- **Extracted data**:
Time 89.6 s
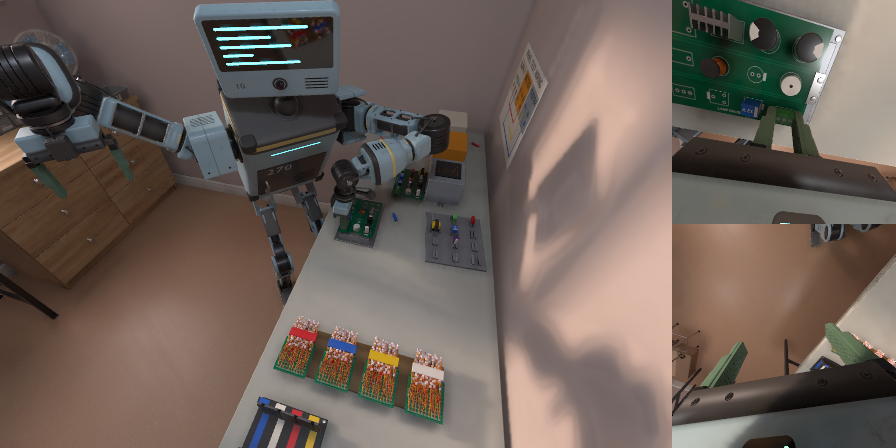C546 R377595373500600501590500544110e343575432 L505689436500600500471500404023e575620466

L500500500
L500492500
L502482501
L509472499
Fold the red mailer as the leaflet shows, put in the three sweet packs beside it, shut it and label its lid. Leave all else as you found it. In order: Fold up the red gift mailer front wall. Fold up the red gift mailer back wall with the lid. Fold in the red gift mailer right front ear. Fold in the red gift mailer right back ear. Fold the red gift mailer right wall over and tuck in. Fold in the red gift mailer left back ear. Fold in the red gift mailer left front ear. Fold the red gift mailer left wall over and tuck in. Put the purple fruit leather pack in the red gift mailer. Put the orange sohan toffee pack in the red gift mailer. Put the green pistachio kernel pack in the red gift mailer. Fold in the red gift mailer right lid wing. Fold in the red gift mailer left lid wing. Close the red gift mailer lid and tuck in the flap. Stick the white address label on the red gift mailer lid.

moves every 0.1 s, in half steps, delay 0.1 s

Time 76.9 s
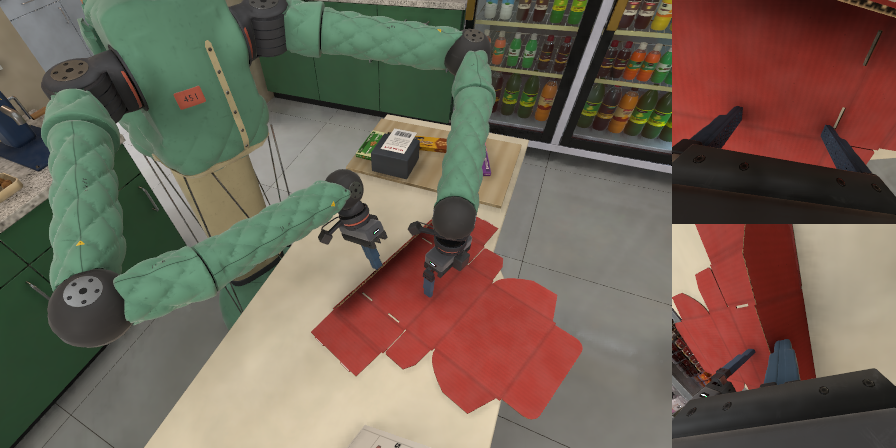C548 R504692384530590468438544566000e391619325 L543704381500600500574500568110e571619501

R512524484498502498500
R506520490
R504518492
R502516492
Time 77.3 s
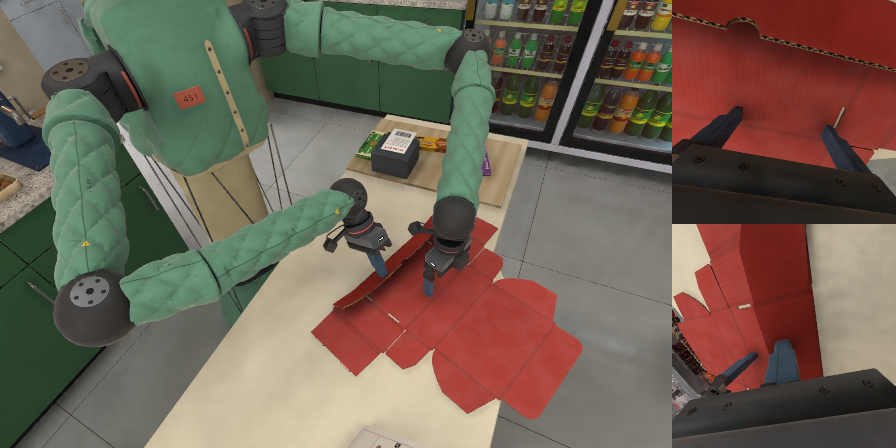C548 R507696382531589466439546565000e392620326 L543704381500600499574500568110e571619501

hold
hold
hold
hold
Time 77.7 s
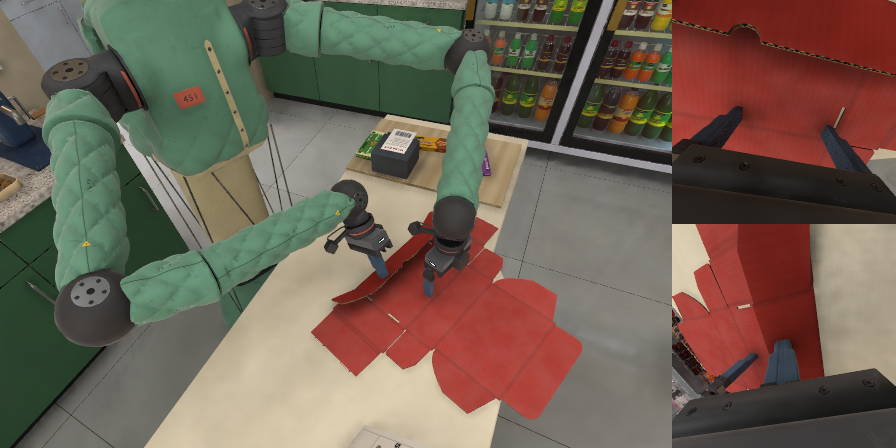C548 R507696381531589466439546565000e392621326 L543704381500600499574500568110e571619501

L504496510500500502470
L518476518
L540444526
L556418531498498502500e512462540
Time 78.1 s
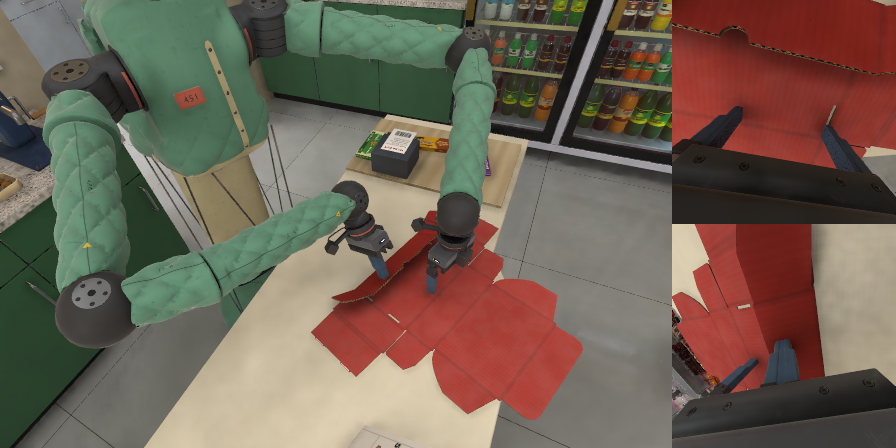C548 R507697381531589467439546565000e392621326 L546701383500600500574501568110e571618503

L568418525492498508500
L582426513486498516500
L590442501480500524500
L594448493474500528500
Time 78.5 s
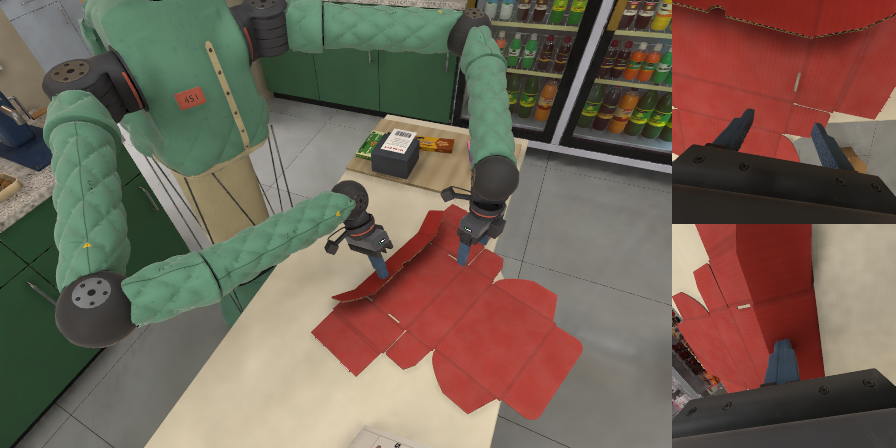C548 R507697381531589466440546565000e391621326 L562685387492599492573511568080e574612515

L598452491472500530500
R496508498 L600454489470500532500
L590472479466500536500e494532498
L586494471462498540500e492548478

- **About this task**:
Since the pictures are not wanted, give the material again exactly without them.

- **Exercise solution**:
Time 89.6 s
C546 R377595373500600501590500544110e343575432 L505689436500600500471500404023e575620466

L500500500
L500492500
L502482501
L509472499
Fold the red mailer as the leaflet shows, put in the three sweet packs beside it, shut it and label its lid. Leave all else as you found it. In order: Fold up the red gift mailer front wall. Fold up the red gift mailer back wall with the lid. Fold in the red gift mailer right front ear. Fold in the red gift mailer right back ear. Fold the red gift mailer right wall over and tuck in. Fold in the red gift mailer left back ear. Fold in the red gift mailer left front ear. Fold the red gift mailer left wall over and tuck in. Put the purple fruit leather pack in the red gift mailer. Put the orange sohan toffee pack in the red gift mailer. Put the green pistachio kernel pack in the red gift mailer. Fold in the red gift mailer right lid wing. Fold in the red gift mailer left lid wing. Close the red gift mailer lid and tuck in the flap. Stick the white address label on the red gift mailer lid.

moves every 0.1 s, in half steps, delay 0.1 s

Time 76.9 s
C548 R504692384530590468438544566000e391619325 L543704381500600500574500568110e571619501

R512524484498502498500
R506520490
R504518492
R502516492
Time 77.3 s
C548 R507696382531589466439546565000e392620326 L543704381500600499574500568110e571619501

hold
hold
hold
hold
Time 77.7 s
C548 R507696381531589466439546565000e392621326 L543704381500600499574500568110e571619501

L504496510500500502470
L518476518
L540444526
L556418531498498502500e512462540
Time 78.1 s
C548 R507697381531589467439546565000e392621326 L546701383500600500574501568110e571618503

L568418525492498508500
L582426513486498516500
L590442501480500524500
L594448493474500528500
Time 78.5 s
C548 R507697381531589466440546565000e391621326 L562685387492599492573511568080e574612515

L598452491472500530500
R496508498 L600454489470500532500
L590472479466500536500e494532498
L586494471462498540500e492548478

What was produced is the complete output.